Perhaps nudge people in the direction? Allow one level of threading slack-style but no more than 4 or 5 messages. Once you hit that limit, you can hit a single button to convert to a topic.
@@coding-horror I guess one thing that's worth pointing out is how threaded asides can lead to really solid culture-building. I've certainly been in situations where a comment I or others made in a central topic surprised or offended someone and lead to a long threaded conversation. Whether it leads to resolution or not, this contributes to setting cultural norms for the forum. When it *does* lead to resolution, it leads to relationship-building too. I have several online friends with whom the relationship started in such a manner.
So it's not as easy as just saying "make it a topic" - what would the topic in a situation like that be? Not something that's easy to put into words. And often I wouldn't *want* those side conversations to be as visible as topics are. Raising things into a topic is now inviting comment globally versus simply having a conversation in public.

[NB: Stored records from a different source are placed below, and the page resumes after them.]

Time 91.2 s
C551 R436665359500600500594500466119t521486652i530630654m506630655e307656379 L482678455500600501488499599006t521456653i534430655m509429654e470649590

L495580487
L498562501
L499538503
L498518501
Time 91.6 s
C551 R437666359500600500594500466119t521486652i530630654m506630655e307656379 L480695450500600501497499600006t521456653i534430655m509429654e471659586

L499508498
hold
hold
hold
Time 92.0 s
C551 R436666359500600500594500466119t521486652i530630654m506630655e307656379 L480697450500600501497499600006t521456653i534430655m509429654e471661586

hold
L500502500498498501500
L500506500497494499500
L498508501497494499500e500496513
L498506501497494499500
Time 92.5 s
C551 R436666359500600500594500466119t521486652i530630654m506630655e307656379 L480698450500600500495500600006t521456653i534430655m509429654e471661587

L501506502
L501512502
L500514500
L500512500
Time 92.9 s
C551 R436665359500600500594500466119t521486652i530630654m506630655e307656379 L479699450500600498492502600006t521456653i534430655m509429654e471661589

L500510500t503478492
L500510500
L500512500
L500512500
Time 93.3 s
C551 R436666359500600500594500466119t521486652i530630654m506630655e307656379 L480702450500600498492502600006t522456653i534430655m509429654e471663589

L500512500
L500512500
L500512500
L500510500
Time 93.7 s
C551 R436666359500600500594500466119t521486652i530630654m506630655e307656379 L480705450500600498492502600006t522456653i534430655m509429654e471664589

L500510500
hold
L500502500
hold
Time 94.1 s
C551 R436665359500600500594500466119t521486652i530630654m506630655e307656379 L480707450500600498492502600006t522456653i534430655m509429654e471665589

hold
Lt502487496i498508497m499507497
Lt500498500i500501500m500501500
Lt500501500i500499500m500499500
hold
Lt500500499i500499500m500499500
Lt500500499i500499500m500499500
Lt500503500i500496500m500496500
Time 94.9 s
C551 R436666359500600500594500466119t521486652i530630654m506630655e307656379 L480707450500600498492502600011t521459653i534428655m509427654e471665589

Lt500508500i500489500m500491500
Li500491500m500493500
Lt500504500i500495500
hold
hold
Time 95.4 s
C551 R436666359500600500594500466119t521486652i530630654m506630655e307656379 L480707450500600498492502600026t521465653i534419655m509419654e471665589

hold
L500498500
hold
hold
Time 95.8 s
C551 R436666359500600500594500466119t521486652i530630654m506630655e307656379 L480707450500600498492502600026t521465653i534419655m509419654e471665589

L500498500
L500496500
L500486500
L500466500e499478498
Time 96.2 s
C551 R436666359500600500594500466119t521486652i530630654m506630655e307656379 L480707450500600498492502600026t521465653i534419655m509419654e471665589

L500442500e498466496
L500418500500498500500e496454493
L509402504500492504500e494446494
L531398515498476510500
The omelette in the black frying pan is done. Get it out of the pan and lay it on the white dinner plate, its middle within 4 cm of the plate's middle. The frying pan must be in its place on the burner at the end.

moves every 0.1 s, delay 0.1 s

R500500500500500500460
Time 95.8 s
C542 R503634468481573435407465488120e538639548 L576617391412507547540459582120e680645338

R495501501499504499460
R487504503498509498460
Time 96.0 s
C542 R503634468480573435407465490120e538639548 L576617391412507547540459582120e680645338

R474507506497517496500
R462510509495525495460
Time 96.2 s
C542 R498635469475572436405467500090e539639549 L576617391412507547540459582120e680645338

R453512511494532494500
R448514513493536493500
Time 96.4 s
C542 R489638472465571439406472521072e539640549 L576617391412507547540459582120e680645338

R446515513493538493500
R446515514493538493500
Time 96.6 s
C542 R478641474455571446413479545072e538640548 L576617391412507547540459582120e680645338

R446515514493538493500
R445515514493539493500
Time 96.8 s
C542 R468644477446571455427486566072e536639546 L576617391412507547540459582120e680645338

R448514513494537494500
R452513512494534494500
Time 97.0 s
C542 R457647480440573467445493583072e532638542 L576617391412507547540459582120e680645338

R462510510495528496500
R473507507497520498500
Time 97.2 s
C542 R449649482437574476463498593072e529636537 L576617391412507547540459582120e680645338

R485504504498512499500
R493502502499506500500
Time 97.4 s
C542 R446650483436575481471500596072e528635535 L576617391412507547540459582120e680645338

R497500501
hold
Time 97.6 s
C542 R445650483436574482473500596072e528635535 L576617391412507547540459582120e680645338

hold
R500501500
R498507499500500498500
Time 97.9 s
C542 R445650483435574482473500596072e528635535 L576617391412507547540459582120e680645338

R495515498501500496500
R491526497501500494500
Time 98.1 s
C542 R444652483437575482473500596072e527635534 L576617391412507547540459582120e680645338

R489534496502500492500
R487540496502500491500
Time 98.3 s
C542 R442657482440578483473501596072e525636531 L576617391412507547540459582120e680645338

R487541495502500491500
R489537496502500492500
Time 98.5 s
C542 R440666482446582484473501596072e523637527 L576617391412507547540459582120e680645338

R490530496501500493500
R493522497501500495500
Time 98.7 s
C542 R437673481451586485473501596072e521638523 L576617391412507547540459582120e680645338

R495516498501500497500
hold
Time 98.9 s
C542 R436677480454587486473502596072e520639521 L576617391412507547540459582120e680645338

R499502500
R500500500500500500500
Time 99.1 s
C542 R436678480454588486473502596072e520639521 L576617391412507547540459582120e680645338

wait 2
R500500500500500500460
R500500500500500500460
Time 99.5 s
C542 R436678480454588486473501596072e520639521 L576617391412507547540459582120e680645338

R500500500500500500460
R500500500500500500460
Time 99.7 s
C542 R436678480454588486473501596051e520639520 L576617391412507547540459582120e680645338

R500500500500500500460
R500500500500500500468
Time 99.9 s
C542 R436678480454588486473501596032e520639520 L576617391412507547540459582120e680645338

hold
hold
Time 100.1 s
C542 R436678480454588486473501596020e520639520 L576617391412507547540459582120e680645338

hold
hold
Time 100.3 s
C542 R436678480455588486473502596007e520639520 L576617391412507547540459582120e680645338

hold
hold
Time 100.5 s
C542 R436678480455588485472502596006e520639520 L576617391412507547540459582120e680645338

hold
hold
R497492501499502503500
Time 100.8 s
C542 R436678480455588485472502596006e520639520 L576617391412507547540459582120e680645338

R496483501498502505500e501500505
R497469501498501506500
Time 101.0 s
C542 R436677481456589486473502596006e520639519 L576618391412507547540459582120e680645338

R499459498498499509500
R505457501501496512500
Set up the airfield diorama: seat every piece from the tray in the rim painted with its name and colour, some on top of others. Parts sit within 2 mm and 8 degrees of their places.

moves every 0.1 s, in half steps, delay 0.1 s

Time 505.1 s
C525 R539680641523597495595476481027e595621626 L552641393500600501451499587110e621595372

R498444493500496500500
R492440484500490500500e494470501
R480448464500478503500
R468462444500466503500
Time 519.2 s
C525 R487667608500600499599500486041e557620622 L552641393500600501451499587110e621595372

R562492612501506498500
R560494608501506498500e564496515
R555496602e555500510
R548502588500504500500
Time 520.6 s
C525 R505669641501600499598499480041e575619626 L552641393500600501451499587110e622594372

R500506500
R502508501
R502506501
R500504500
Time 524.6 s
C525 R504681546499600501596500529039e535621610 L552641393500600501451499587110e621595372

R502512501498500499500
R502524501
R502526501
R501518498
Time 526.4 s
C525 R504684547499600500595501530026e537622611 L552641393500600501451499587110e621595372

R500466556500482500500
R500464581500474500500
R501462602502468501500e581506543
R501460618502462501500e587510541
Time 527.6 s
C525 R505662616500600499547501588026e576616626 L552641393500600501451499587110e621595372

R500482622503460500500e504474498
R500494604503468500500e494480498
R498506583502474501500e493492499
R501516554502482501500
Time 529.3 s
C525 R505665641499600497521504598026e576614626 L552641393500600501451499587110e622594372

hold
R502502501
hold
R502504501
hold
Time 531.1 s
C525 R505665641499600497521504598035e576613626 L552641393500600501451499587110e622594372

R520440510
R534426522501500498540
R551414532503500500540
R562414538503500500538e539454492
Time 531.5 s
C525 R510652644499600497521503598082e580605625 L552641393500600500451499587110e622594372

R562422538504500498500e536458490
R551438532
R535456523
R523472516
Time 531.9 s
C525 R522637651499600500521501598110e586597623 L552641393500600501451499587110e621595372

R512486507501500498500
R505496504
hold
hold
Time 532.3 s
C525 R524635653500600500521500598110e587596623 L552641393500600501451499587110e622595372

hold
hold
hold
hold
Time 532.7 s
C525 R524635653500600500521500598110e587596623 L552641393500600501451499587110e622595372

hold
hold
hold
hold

So how to design for that? Maybe you provide a way for asides to be moved into topics but ones that do not appear in the topic list by-default and maybe don't need a title...but at that point you're effectively doing tree threading again, just with a better underlying model. Maybe chat solves this particular issue. In many situations it probably does, but now you're having that argument/debate/discussion in a context that is naturally predisposed to get more and more heated.
Joking but only 80% joking. Let's do an old school bb system you have to telnet into
I don’t think people start so many Discords because of friction with other platforms; I think it’s been wildly successful because it’s literally just IRC with chat history.
Same with Slack; it was wildly successful because it was literally just IRC with chat history.
I’m looking forward to seeing Discourse’s chat, but if I move on from Discord, it’ll be to a platform that’s literally just IRC with chat history *and* good moderation tools. Please, somebody, build that. :P
~
The other main reason I haven’t looked closely at Discourse for my community is that the graphic design looks like enterprise software. I want a theme dropdown, like Stack Overflow’s recent April Fools joke.
Discourse, not Discord
I’m comparing Discourse to its competitor, Discord
@@KelseyHigham Ah, cool. I haven't really seen them as competitors at all as they're so very different, but I suppose there's a level of similarity there as far as connecting people for conversations.
@@togakangaroo We are adding real time chat to Discourse because we need it; "topics" with 10k+ replies are symptoms and chat is the medication.
Seriously, WHO is reading topics with 10k+ replies? Who? And every day, more people type more words on the internet. Forgetting is a feature, and I think, pun intended, we all kinda forgot that.
I disagree with Jeff on that bet. Tesla's AI driving algorithm is already apparently statistically better at driving than humans. Who knows how good Google's technology is.
It will be a reality in Germany far earlier than in the US, due to what Mercedes is doing.